La rivoluzione umana di un singolo
individuo contribuirà al cambiamento del destino di una nazione e condurrà
infine a un cambiamento nel destino di tutta l’umanità – Daisaku Ikeda, leader
buddista
Ce ne sono molti di esempi al mondo – in
tutte le epoche – di persone che hanno contribuito a mutamenti epocali. Battaglie civili, sociali, politiche, ambientali. Persone
che si sono “alzate da sole” senza aspettare di avere le spalle
coperte, di avere appoggi o consensi. Senza farsi spaventare dal giudizio o
dalla paura della sconfitta. Perché gli appoggi e i consensi – e anche la
vittoria – sarebbero arrivati solo quando l’impegno era già in atto, era già
azione, fatti concreti.
Un recente esempio di questo atteggiamento fiducioso e pionieristico è quello
di Greta Thunberg, la giovanissima attivista svedese che
ha dato vita a un movimento globale contro il cambiamento climatico. Tutto è
cominciato con un gesto semplice e prorompente, un cartellone scritto a
pennarello, sciarpa, guanti e cappello di lana per resistere al freddo nelle
giornate trascorse fuori il Parlamento della sua nazione a fare lo “sciopero per il clima“. Da sola.

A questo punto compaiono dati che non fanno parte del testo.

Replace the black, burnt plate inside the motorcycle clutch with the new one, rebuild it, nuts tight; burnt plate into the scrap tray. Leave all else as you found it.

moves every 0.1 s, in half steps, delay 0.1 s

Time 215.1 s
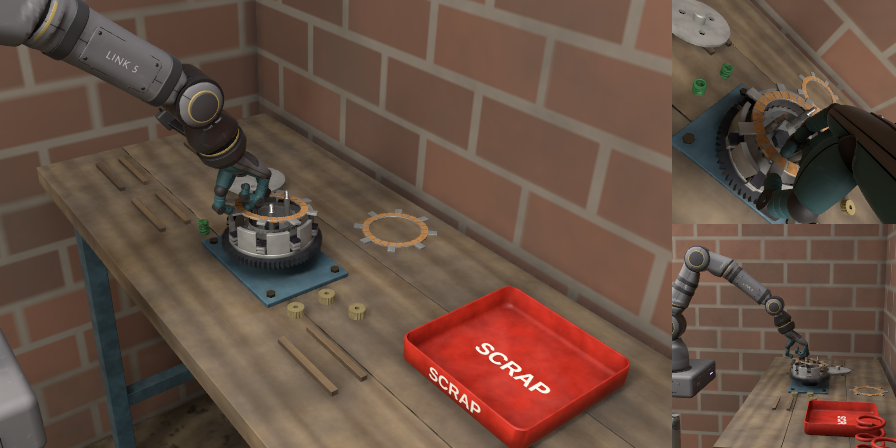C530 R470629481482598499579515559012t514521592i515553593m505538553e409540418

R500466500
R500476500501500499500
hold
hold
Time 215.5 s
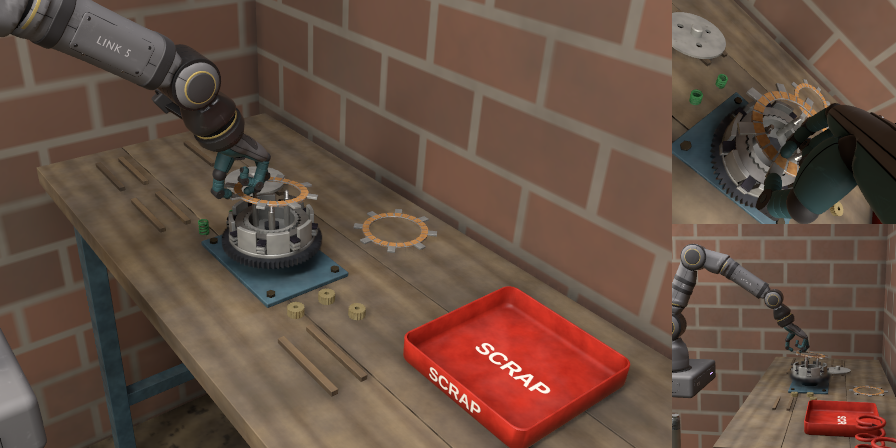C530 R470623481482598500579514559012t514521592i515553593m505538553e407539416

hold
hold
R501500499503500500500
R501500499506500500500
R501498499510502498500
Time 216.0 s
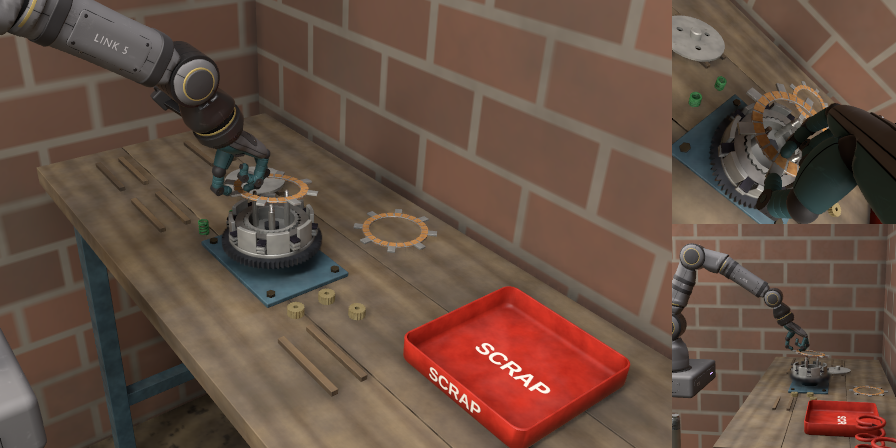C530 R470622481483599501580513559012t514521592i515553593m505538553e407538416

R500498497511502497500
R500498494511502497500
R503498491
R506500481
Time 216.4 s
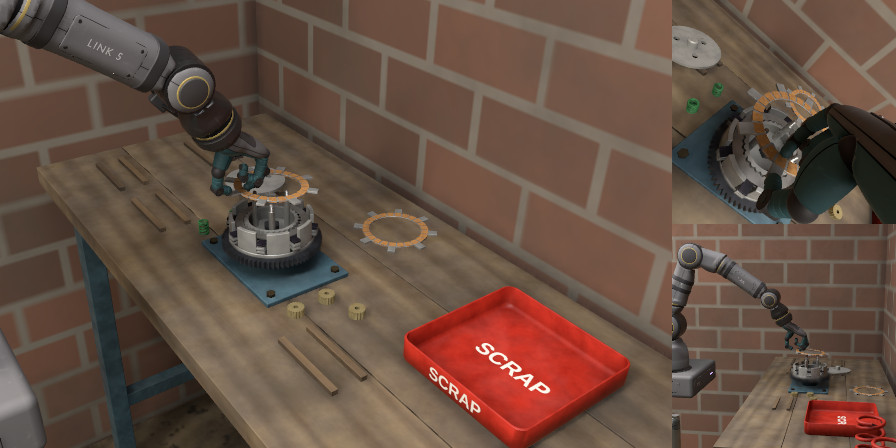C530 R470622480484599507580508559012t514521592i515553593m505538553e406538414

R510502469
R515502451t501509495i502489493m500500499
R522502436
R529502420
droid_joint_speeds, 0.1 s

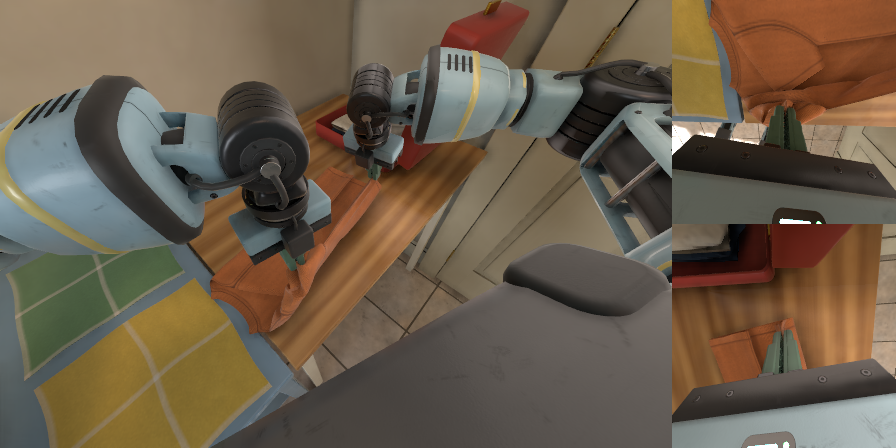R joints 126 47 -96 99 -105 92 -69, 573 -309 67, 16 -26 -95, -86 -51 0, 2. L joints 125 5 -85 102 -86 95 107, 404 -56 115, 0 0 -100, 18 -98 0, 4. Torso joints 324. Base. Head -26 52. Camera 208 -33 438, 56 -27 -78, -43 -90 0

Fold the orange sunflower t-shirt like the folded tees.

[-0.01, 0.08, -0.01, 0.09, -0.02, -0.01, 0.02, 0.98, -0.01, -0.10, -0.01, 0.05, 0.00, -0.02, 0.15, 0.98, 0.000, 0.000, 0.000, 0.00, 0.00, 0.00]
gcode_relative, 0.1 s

Per un po’ è sembrato un fenomeno
pittoresco, a cui non dare tanta importanza. Prima o poi si sarebbe stancata.
Ma poi, no, qualcosa è successo. È successo che in 2000 città di tutto il mondo
migliaia di persone sono scese in piazza, soprattutto giovani.

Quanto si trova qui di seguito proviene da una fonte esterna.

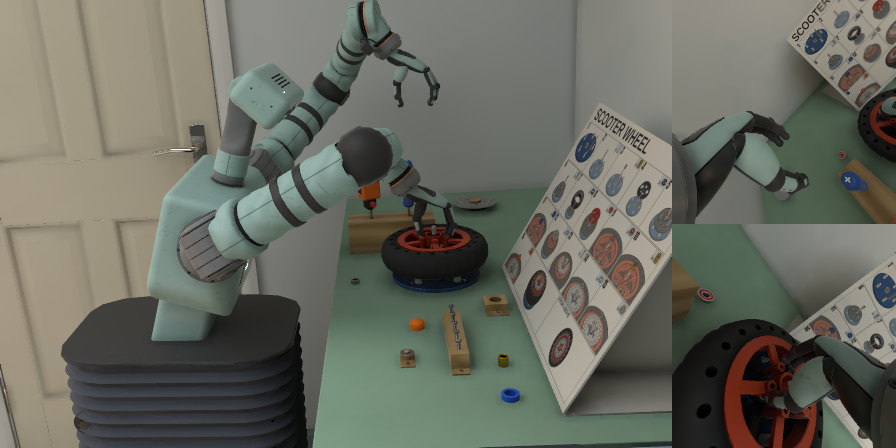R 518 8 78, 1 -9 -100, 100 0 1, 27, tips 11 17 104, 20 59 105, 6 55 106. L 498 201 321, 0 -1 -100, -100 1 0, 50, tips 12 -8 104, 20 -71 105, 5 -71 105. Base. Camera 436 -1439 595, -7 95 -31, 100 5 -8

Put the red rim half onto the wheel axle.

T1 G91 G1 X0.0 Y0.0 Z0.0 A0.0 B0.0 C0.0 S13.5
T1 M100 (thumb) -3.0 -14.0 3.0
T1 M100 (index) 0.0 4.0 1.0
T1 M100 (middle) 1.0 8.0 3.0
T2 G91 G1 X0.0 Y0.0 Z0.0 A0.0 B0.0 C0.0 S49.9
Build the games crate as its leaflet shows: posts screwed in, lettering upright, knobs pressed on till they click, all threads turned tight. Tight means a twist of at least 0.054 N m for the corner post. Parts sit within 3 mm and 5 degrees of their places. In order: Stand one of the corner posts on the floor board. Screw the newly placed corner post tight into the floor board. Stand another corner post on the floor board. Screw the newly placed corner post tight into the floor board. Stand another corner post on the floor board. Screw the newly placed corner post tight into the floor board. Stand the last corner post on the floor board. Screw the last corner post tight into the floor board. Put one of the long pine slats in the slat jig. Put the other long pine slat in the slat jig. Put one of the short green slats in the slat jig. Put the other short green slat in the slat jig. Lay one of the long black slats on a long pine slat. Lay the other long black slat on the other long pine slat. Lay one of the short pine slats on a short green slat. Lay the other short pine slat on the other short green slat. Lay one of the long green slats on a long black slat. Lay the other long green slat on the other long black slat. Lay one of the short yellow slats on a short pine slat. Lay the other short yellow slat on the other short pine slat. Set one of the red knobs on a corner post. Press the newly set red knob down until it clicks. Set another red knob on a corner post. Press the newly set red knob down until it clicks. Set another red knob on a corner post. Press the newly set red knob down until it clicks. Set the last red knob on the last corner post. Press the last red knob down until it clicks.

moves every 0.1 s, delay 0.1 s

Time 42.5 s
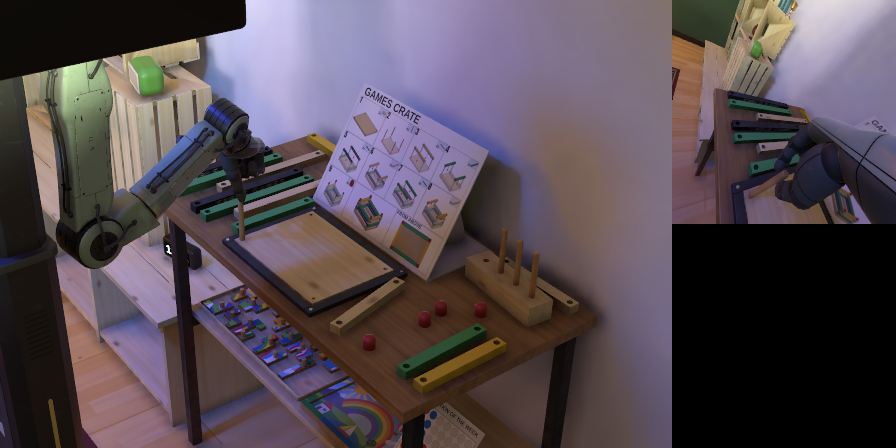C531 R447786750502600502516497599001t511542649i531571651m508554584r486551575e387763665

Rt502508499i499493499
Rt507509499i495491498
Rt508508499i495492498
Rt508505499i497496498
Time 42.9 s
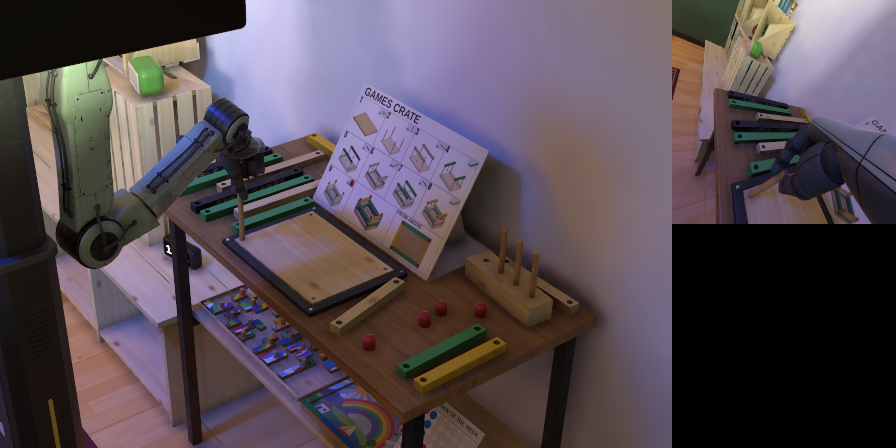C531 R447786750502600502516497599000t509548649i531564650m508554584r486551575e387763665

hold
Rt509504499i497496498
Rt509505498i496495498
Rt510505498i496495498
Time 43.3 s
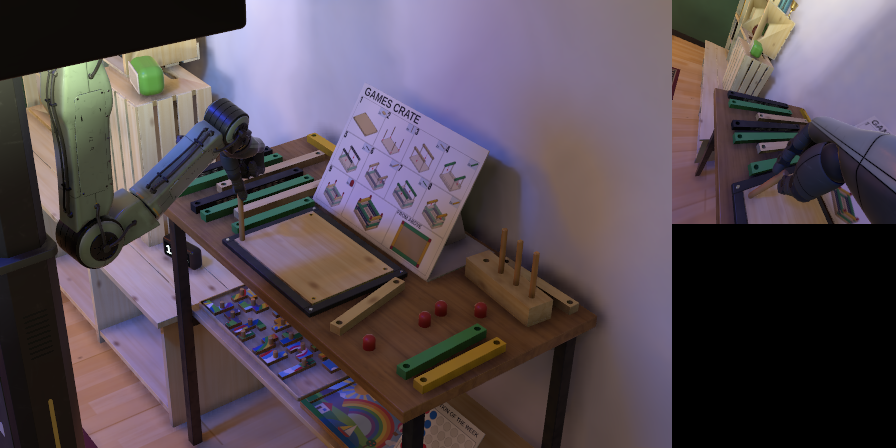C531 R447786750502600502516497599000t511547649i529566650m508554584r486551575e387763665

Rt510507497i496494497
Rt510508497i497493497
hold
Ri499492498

Mettendo da parte le reazioni piccate,
insensate e – come spesso accade – ispiratrici di odio di tanti personaggi,
anche nostrani, che hanno detto di tutto per screditare la giovane attivista,
quello che conta è questo: riuscire a prendere coscienza che
nessuno cambierà le cose se non saremo noi a farlo. O per meglio dire, che se
davvero vogliamo cambiare le cose, dobbiamo essere noi a cominciare.
Vale per questo caso e vale per tutto.
Denigrare è un esercizio facile quando
inutile. Inutile per avanzare costruttivamente sulla
strada di un mutamento. Sono proprio le cose che sembravano più
difficili, le sfide più impossibili che hanno visto in un uomo solo, in una
donna sola, lo slancio per un’inversione di rotta.

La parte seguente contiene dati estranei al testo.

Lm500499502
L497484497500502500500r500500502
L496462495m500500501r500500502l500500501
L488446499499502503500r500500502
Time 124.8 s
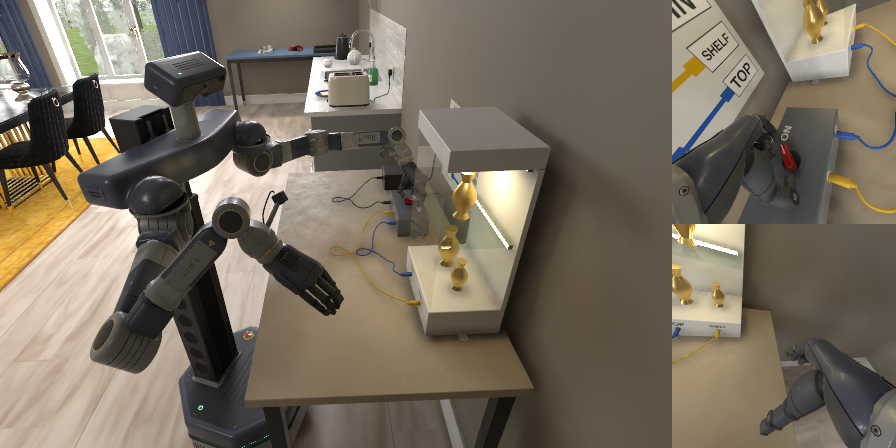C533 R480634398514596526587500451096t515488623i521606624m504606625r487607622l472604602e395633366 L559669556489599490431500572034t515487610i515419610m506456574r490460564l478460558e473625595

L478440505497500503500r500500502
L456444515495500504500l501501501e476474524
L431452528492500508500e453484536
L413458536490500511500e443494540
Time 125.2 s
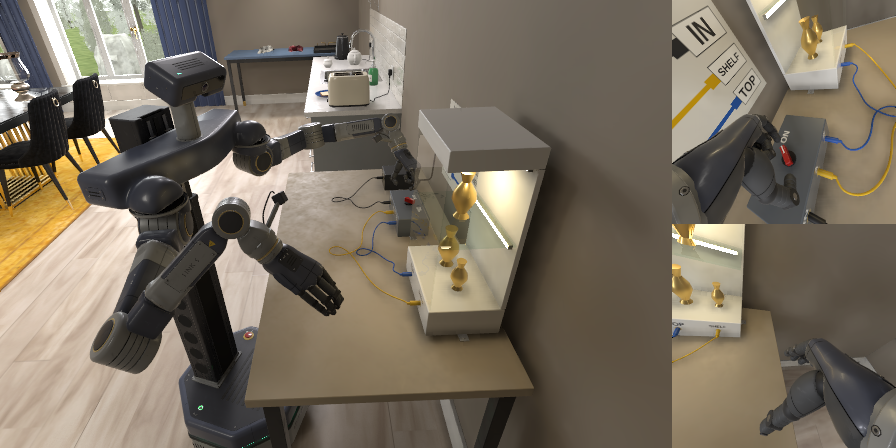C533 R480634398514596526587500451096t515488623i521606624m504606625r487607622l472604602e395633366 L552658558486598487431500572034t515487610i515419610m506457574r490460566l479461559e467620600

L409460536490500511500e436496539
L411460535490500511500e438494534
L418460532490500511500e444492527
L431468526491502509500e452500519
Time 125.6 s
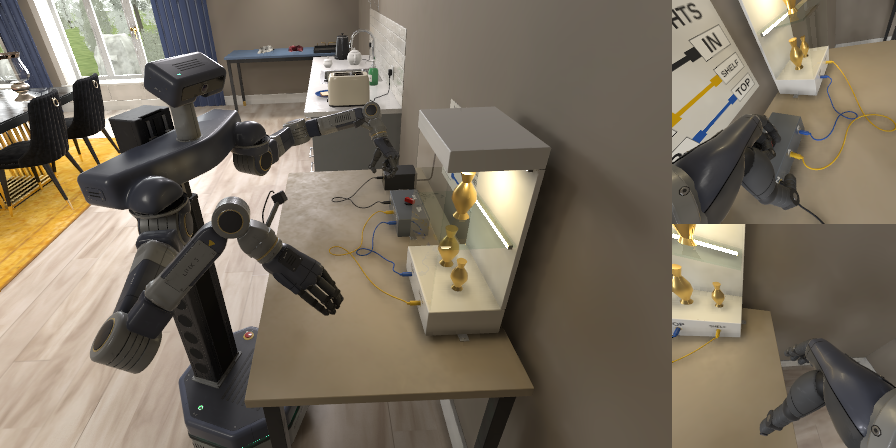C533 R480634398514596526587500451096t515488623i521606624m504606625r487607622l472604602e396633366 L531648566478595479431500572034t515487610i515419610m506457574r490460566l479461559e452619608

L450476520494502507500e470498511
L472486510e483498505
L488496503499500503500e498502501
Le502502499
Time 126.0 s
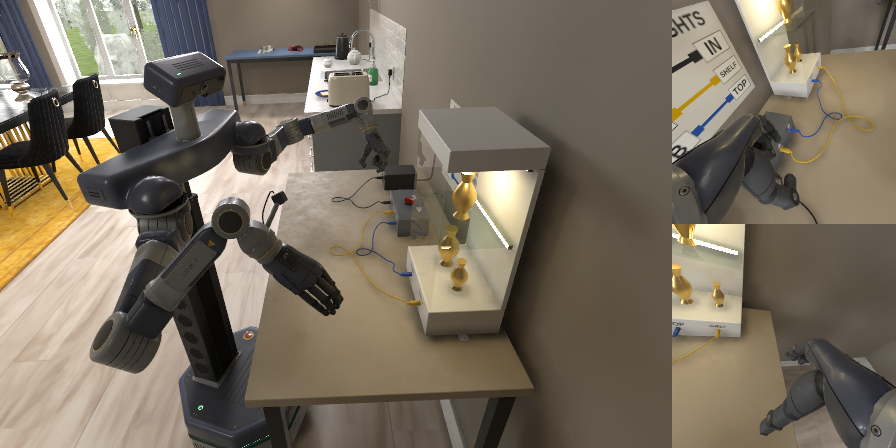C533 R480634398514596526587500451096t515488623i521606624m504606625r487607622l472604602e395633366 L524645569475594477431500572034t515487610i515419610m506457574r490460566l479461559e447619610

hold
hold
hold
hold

Facile citare nomi come Rosa Parks,
Martin Luther King Jr., il Mahatma Gandhi, nel campo dei diritti civili. O come Florence Nightingale nel campo
dei diritti del malato, della cura ai feriti di guerra e
poi dell’intero sistema sanitario, non solo britannico. Ma anche tanti
rivoluzionari o figure del mondo dell’arte che hanno osato andare contro
corrente, sfidare le regole, percorrere strade nuove e
inusuali. Aprire la strada, insomma.
per i diritti civili degli afroamericani
Siamo portati a pensare che si tratti di
persone eccezionali, uniche, inarrivabili. E certo, sicuramente lo sono. Ma non
solo per quei meriti, quella forza, quella determinazione che ha caratterizzato
le loro vite, bensì per aver fatto quel primo passo, o quel primo gesto, per essersi
“alzati da soli”.
E chi di noi non può farlo? Chi di noi
non ha la facoltà di prendere in mano la propria
vita e diventare motore del cambiamento? Il proprio,
innanzitutto. Un cambiamento che vuol dire innescare un nuovo atteggiamento,
non più passivo, ma da protagonista. Diventare critici nei confronti di tutto
quello che ci viene raccontato, studiosi in grado di analizzare e capire,
protagonisti attivi della società.
È una società la nostra, nella
quale si delega ogni cosa. Dalla cura dell’anima a quella del
corpo; dall’educazione agli affari. Strutturata in modo tale da doversi
adeguare a meccanismi decisionali e di controllo in cui ognuno sembra avere una
funzione prestabilita. Una struttura sociale in cui –
più che fidarsi – bisogna affidarsi. Affidarsi a quello che viene
insegnato, ai metodi di cura, alle burocrazie, alle decisioni imposte da
sistemi di governo – locali e internazionali – meno interessate al benessere
dei singoli quanto al funzionamento di una struttura fagocitante e illiberale.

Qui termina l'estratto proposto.